As I’ve noted in the past, it is vitally important that file formats be correctly identified if we wish to preserve them for future preservation and use. The best tool to do this, DROID, relies on the PRONOM database.
For that reason, I was pleased to see that the National Archives (UK) just announced a major expansion of the database. This work should be immediately available to anyone using DROID, and hopefully the results of this work are able to be made available in other tools, such as the Duke Data Accessioner and Archivematica, which use DROID—when the signature files are updated.
I also noted that the UDRF project, which seeks to provide a long-term replacement to PRONOM and the GDFR project, has now received funding from the NDIIP, and is moving into an active development phase. Details are a bit sparse, but I hope to hear more at the 6th International Digital Curation Conference, where I’ll be presenting later this week. It looks like may be a live feed of the conference (or at least some interviews, tweets, etc) at an idcc Netvibes site.

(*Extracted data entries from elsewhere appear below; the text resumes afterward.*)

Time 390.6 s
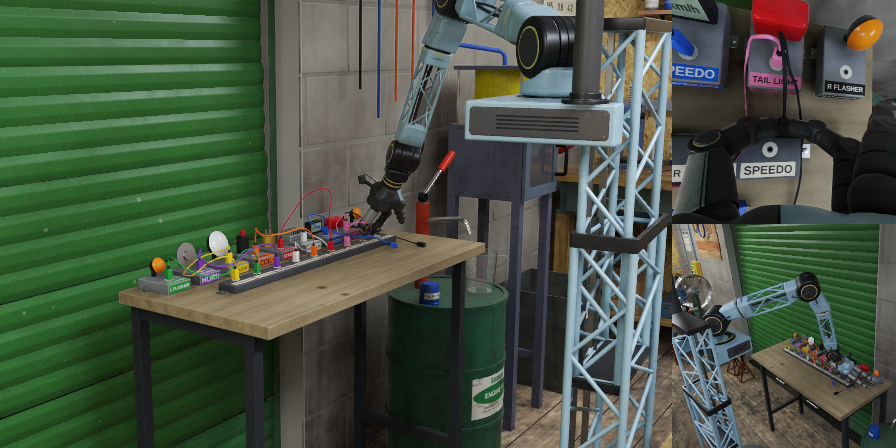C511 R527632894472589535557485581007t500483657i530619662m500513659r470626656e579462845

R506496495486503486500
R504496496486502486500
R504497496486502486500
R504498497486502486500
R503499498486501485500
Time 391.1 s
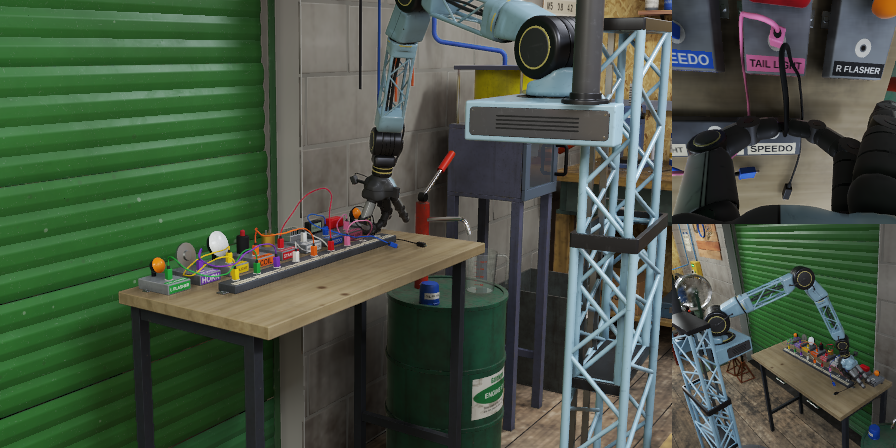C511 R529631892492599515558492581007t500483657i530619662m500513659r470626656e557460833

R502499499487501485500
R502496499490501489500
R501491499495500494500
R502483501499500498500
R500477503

Over the past day, I have been testing tools for appraisal, using records from the American Library Association Office of Intellectual Freedom (OIF) the Freedom to Read Foundation (FTRF), and the Leroy J. Merritt Humanitarian Fund. The files are particularly appropriate for this purpose since they represent the completing functioning of related groups within a larger organization, since no prior appraisal has been conducted on the files, and since the files are likely to have continuing value to the organization, as well as future research value for students, scholars, and members of the public.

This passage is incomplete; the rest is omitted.